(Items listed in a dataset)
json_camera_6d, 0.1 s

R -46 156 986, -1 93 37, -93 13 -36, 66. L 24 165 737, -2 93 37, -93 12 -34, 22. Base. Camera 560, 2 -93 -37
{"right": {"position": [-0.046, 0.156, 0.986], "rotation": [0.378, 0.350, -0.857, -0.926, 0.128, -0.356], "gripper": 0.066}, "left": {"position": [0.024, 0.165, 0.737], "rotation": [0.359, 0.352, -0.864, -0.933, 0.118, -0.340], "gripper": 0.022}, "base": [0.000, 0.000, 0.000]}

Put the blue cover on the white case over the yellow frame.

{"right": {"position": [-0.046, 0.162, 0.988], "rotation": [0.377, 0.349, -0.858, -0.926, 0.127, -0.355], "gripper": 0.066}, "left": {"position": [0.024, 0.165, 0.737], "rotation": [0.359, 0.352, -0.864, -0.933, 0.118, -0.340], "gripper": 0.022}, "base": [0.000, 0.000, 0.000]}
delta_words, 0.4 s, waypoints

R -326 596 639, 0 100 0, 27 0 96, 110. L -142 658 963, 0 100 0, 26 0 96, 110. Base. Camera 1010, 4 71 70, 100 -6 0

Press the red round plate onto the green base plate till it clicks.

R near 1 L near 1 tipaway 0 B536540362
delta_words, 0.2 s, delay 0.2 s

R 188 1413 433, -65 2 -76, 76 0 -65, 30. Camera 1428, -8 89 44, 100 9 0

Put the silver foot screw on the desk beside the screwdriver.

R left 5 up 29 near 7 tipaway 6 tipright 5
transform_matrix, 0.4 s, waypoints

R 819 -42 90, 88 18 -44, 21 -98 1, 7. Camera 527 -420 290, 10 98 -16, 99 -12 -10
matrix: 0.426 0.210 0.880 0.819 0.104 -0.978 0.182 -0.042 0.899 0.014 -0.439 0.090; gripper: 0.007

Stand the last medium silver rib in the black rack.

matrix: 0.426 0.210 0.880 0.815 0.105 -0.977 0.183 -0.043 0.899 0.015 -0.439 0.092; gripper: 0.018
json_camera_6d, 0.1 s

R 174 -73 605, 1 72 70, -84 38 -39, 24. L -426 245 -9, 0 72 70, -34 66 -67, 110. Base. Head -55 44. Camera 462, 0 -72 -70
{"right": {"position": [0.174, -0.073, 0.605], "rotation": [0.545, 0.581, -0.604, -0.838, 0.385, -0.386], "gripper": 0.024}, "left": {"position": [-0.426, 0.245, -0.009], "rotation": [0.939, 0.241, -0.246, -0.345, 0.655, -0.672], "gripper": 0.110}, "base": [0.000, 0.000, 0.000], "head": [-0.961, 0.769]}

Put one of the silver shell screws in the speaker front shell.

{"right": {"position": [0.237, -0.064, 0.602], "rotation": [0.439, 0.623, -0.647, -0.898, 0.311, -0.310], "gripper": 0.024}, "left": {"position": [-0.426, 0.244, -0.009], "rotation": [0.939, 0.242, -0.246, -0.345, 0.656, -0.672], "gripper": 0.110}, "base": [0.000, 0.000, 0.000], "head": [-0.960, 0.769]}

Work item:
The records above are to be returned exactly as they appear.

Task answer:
json_camera_6d, 0.1 s

R -46 156 986, -1 93 37, -93 13 -36, 66. L 24 165 737, -2 93 37, -93 12 -34, 22. Base. Camera 560, 2 -93 -37
{"right": {"position": [-0.046, 0.156, 0.986], "rotation": [0.378, 0.350, -0.857, -0.926, 0.128, -0.356], "gripper": 0.066}, "left": {"position": [0.024, 0.165, 0.737], "rotation": [0.359, 0.352, -0.864, -0.933, 0.118, -0.340], "gripper": 0.022}, "base": [0.000, 0.000, 0.000]}

Put the blue cover on the white case over the yellow frame.

{"right": {"position": [-0.046, 0.162, 0.988], "rotation": [0.377, 0.349, -0.858, -0.926, 0.127, -0.355], "gripper": 0.066}, "left": {"position": [0.024, 0.165, 0.737], "rotation": [0.359, 0.352, -0.864, -0.933, 0.118, -0.340], "gripper": 0.022}, "base": [0.000, 0.000, 0.000]}
delta_words, 0.4 s, waypoints

R -326 596 639, 0 100 0, 27 0 96, 110. L -142 658 963, 0 100 0, 26 0 96, 110. Base. Camera 1010, 4 71 70, 100 -6 0

Press the red round plate onto the green base plate till it clicks.

R near 1 L near 1 tipaway 0 B536540362
delta_words, 0.2 s, delay 0.2 s

R 188 1413 433, -65 2 -76, 76 0 -65, 30. Camera 1428, -8 89 44, 100 9 0

Put the silver foot screw on the desk beside the screwdriver.

R left 5 up 29 near 7 tipaway 6 tipright 5
transform_matrix, 0.4 s, waypoints

R 819 -42 90, 88 18 -44, 21 -98 1, 7. Camera 527 -420 290, 10 98 -16, 99 -12 -10
matrix: 0.426 0.210 0.880 0.819 0.104 -0.978 0.182 -0.042 0.899 0.014 -0.439 0.090; gripper: 0.007

Stand the last medium silver rib in the black rack.

matrix: 0.426 0.210 0.880 0.815 0.105 -0.977 0.183 -0.043 0.899 0.015 -0.439 0.092; gripper: 0.018
json_camera_6d, 0.1 s

R 174 -73 605, 1 72 70, -84 38 -39, 24. L -426 245 -9, 0 72 70, -34 66 -67, 110. Base. Head -55 44. Camera 462, 0 -72 -70
{"right": {"position": [0.174, -0.073, 0.605], "rotation": [0.545, 0.581, -0.604, -0.838, 0.385, -0.386], "gripper": 0.024}, "left": {"position": [-0.426, 0.245, -0.009], "rotation": [0.939, 0.241, -0.246, -0.345, 0.655, -0.672], "gripper": 0.110}, "base": [0.000, 0.000, 0.000], "head": [-0.961, 0.769]}

Put one of the silver shell screws in the speaker front shell.

{"right": {"position": [0.237, -0.064, 0.602], "rotation": [0.439, 0.623, -0.647, -0.898, 0.311, -0.310], "gripper": 0.024}, "left": {"position": [-0.426, 0.244, -0.009], "rotation": [0.939, 0.242, -0.246, -0.345, 0.656, -0.672], "gripper": 0.110}, "base": [0.000, 0.000, 0.000], "head": [-0.960, 0.769]}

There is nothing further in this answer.